From "After a Political Storm, Gay Days Return to Disney/An L.G.B.T.Q. tradition at Disney World took on new significance this year, when Disney was ensnared in a heated cultural debate" (NYT).

June 1, 2022

The heads of Drudge have got me wondering — which one is the real boy?

Note the headless angel, the creepy succession of men, and — topping it all off — the little puppet boy. Beyond heads — hands: I like the mirrored hand gestures, the angel and Joe Biden and then Tom Cotton and Pinocchio. All the human entities frown. We can't know the expression on the angel statues head and Pinocchio is slack-jawed and woozy. 

Anyway, what's up with Disney sending the live-action remake of "Pinocchio" straight to video? It was directed by Robert Zemeckis and stars Tom Hanks. That's conspicuously intended to be huge. It must stink like a bad cigar.

ADDED: I see that there is a second live-action version of Pinocchio coming out this year.

May 25, 2022

"Nordic larpers... 'are emotional junkies.... Most of us larp because we can feel it and smell it with our bodies.' 'Nordic larps—they’re not for everybody'...."

"Some of them 'can be intense experiences, and that is probably not what we want to offer to our mainstream audience.'"

That's just an isolated snippet from "LARPing Goes to Disney World/On a 'Star Wars' spaceship, the company has taken live-action role-play to a lavish extreme. Guests spend days eating, scheming, and assembling lightsabres in character" by Neima Jahromi (The New Yorker).

LARP = live-action role play. 

We're told that in the "Nordic larp scene," they prefer "games with deep emotional involvement and few rules." Nordic designers of LARPs were inspired by Dungeons & Dragons, but they rejected the idea of using actuarial tables to determine who wins and loses a fight. That "didn’t really fit the culture here.... Nordics are way more collaborative than adversarial." 

I'm not at all familiar with Dungeons & Dragons, but it was funny to read that it's based on insurance underwriting. 

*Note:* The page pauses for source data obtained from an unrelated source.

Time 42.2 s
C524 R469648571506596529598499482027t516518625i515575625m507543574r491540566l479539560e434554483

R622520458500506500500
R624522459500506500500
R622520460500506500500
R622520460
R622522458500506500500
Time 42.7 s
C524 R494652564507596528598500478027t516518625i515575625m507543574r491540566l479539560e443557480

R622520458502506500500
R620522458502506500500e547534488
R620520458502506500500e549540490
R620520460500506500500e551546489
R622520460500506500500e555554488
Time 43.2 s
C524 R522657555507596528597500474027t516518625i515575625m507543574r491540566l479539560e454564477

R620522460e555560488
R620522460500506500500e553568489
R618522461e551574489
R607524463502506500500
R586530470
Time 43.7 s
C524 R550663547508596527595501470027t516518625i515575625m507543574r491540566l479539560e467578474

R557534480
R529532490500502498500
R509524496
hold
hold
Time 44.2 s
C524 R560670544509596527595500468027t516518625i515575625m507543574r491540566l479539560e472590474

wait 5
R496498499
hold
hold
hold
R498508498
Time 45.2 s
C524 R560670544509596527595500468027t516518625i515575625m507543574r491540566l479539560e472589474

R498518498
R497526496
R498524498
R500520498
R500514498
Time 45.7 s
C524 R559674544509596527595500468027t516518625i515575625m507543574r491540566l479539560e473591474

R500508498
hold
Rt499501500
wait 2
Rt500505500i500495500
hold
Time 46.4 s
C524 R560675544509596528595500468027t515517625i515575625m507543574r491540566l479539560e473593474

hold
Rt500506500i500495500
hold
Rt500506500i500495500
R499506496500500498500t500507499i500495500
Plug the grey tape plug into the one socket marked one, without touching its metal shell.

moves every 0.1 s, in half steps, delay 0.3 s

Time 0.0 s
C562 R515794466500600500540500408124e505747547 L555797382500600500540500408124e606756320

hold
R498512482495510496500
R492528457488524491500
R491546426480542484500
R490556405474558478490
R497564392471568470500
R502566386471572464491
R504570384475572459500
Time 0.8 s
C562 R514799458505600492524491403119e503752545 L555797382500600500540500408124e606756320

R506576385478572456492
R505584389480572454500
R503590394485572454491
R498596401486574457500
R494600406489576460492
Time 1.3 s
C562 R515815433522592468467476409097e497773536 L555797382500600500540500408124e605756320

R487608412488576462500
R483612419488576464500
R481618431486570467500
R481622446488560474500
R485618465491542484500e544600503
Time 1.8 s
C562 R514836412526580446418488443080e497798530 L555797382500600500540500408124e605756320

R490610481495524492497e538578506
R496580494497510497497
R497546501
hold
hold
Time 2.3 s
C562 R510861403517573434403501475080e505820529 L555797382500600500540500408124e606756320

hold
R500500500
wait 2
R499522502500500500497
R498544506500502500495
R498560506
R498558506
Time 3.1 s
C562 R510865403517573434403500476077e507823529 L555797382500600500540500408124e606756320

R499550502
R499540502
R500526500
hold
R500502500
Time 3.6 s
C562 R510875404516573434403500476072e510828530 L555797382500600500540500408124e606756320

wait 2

Anyway, the article is mostly about a big Disney/"Star Wars" production. I had trouble understanding this. My point of reference was a Renaissance Faire, not that I'd ever attended one, but I've seen that phenomenon discussed and mocked for decades, most recently in episode 5 of "Love on the Spectrum U.S." Isn't this LARPing like going to a Renaissance Faire?

I've been on immersive Disney World rides like "Pirates of the Caribbean," where they load you into a fake boat and pull you though various scenes, but you're still a passive member of an audience. I did that only in the context of amusing my children. I can't imagine wanting further immersion with the pressure of being part of the show. But I will put some effort into trying to understand what other people are finding rewarding. 

And does this mean I'm a standoffish observer in life, missing out on the fun? I'm standoffish about manufactured things that you're supposed to get caught up in. If there's one thing that makes me feel like a separate individual, it's being in the midst of people who are having an emotional group transformation.